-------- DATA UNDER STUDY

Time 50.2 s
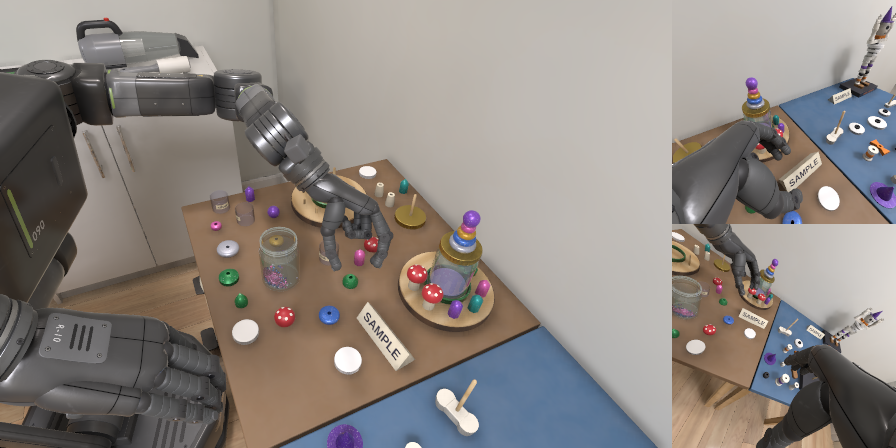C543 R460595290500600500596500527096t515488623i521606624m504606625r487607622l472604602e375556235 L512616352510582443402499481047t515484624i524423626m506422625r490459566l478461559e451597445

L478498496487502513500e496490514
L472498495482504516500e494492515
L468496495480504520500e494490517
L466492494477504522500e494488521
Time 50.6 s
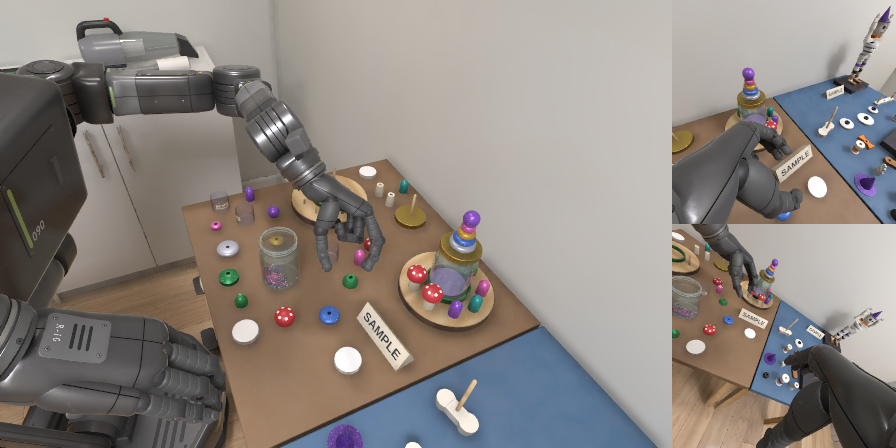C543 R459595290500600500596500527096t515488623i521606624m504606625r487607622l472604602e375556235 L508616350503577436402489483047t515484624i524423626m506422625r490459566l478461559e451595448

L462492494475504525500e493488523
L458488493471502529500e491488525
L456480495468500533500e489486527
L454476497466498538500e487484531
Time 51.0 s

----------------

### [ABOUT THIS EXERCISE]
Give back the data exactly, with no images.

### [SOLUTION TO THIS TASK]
Time 50.2 s
C543 R460595290500600500596500527096t515488623i521606624m504606625r487607622l472604602e375556235 L512616352510582443402499481047t515484624i524423626m506422625r490459566l478461559e451597445

L478498496487502513500e496490514
L472498495482504516500e494492515
L468496495480504520500e494490517
L466492494477504522500e494488521
Time 50.6 s
C543 R459595290500600500596500527096t515488623i521606624m504606625r487607622l472604602e375556235 L508616350503577436402489483047t515484624i524423626m506422625r490459566l478461559e451595448

L462492494475504525500e493488523
L458488493471502529500e491488525
L456480495468500533500e489486527
L454476497466498538500e487484531
Time 51.0 s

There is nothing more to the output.